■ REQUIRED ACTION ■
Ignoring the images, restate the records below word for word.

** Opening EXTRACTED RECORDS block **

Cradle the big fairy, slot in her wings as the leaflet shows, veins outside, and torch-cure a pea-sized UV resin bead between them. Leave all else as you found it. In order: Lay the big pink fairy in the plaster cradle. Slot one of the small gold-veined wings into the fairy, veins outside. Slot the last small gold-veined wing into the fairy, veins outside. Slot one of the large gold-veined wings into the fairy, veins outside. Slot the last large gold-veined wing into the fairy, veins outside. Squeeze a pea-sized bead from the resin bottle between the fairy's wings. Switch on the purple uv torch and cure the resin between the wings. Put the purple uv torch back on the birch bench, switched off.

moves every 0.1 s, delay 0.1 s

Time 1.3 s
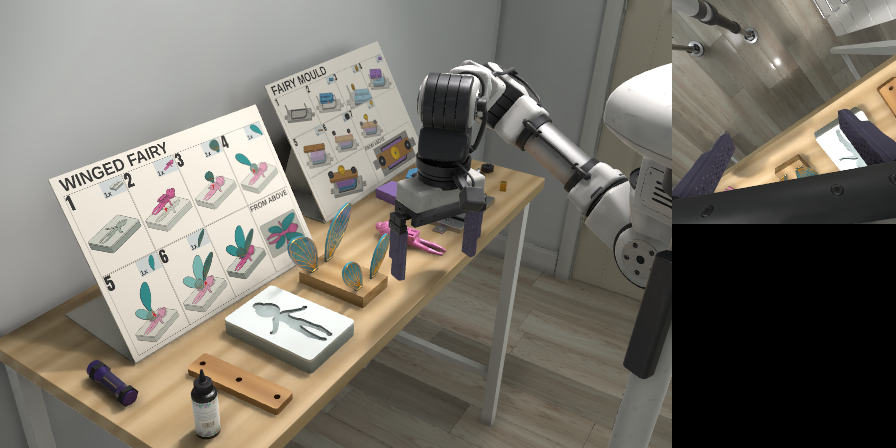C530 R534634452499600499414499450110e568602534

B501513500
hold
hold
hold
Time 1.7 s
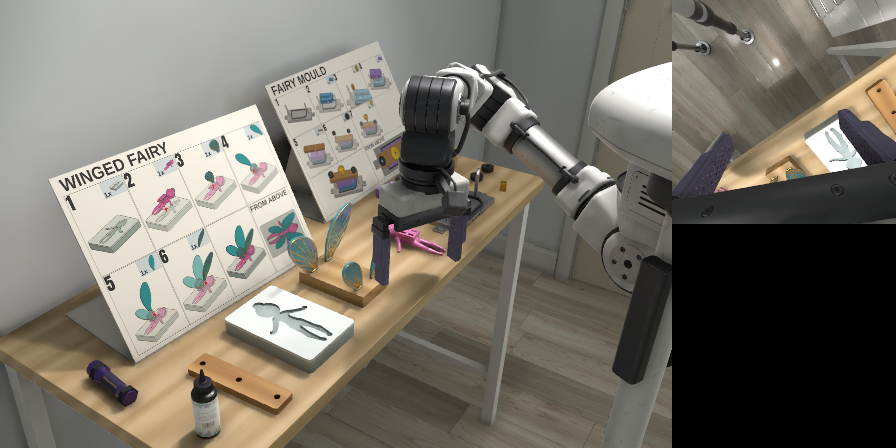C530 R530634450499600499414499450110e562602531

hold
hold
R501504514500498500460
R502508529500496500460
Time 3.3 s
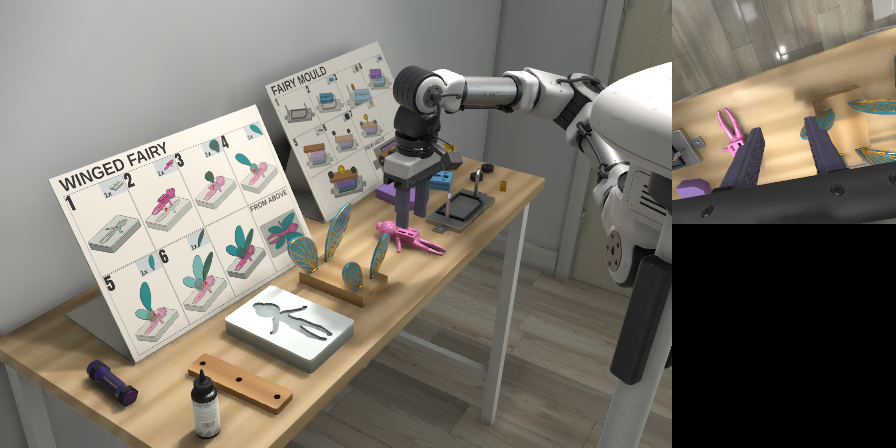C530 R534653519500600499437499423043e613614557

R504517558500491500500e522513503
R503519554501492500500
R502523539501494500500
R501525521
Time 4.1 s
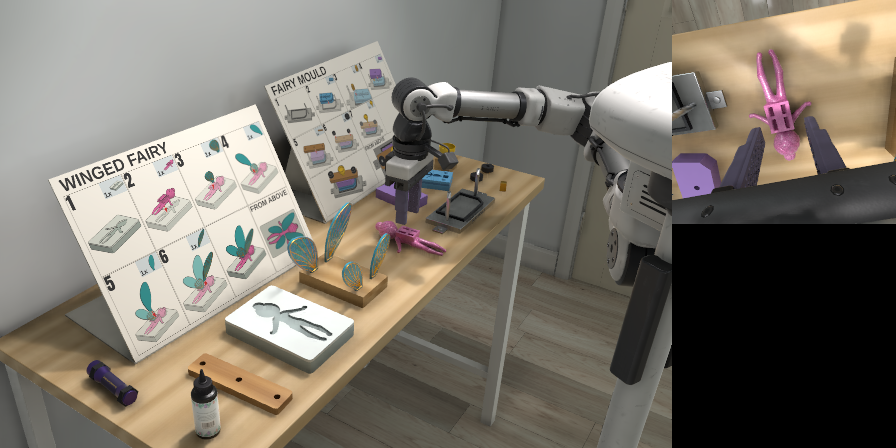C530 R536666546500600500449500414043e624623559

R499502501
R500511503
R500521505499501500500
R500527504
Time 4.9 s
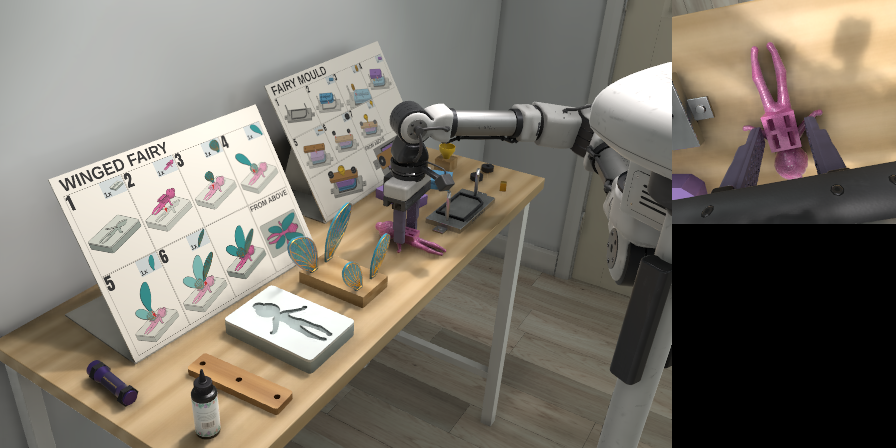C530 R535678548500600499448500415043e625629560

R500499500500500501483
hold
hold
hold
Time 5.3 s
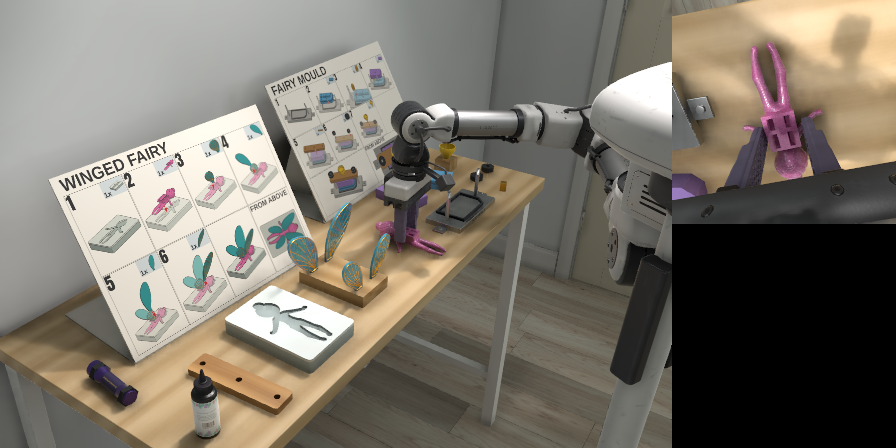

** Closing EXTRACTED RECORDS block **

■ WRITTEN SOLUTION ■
Cradle the big fairy, slot in her wings as the leaflet shows, veins outside, and torch-cure a pea-sized UV resin bead between them. Leave all else as you found it. In order: Lay the big pink fairy in the plaster cradle. Slot one of the small gold-veined wings into the fairy, veins outside. Slot the last small gold-veined wing into the fairy, veins outside. Slot one of the large gold-veined wings into the fairy, veins outside. Slot the last large gold-veined wing into the fairy, veins outside. Squeeze a pea-sized bead from the resin bottle between the fairy's wings. Switch on the purple uv torch and cure the resin between the wings. Put the purple uv torch back on the birch bench, switched off.

moves every 0.1 s, delay 0.1 s

Time 1.3 s
C530 R534634452499600499414499450110e568602534

B501513500
hold
hold
hold
Time 1.7 s
C530 R530634450499600499414499450110e562602531

hold
hold
R501504514500498500460
R502508529500496500460
Time 3.3 s
C530 R534653519500600499437499423043e613614557

R504517558500491500500e522513503
R503519554501492500500
R502523539501494500500
R501525521
Time 4.1 s
C530 R536666546500600500449500414043e624623559

R499502501
R500511503
R500521505499501500500
R500527504
Time 4.9 s
C530 R535678548500600499448500415043e625629560

R500499500500500501483
hold
hold
hold
Time 5.3 s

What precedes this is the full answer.